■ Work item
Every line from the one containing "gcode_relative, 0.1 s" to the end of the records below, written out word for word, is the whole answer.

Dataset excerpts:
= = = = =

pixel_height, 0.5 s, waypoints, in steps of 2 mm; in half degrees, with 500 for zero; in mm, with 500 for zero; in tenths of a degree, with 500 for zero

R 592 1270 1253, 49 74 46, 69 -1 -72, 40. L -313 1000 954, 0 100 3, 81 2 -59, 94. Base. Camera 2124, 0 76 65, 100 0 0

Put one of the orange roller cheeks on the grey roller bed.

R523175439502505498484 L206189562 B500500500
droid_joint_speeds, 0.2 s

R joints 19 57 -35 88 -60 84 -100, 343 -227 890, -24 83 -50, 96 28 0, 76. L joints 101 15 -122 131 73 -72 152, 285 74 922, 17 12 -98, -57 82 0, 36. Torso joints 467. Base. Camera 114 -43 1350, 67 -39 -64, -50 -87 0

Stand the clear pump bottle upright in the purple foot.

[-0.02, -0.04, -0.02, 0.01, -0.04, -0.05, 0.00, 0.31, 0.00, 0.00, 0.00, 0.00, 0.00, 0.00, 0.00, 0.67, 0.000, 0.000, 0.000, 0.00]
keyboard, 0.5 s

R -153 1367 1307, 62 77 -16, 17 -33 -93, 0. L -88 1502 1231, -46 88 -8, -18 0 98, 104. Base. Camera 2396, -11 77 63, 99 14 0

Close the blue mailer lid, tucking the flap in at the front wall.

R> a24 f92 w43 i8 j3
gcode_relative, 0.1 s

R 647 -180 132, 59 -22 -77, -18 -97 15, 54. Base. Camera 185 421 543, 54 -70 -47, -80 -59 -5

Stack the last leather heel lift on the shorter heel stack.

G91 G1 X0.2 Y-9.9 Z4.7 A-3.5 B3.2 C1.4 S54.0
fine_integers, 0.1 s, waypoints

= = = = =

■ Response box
gcode_relative, 0.1 s

R 647 -180 132, 59 -22 -77, -18 -97 15, 54. Base. Camera 185 421 543, 54 -70 -47, -80 -59 -5

Stack the last leather heel lift on the shorter heel stack.

G91 G1 X0.2 Y-9.9 Z4.7 A-3.5 B3.2 C1.4 S54.0
fine_integers, 0.1 s, waypoints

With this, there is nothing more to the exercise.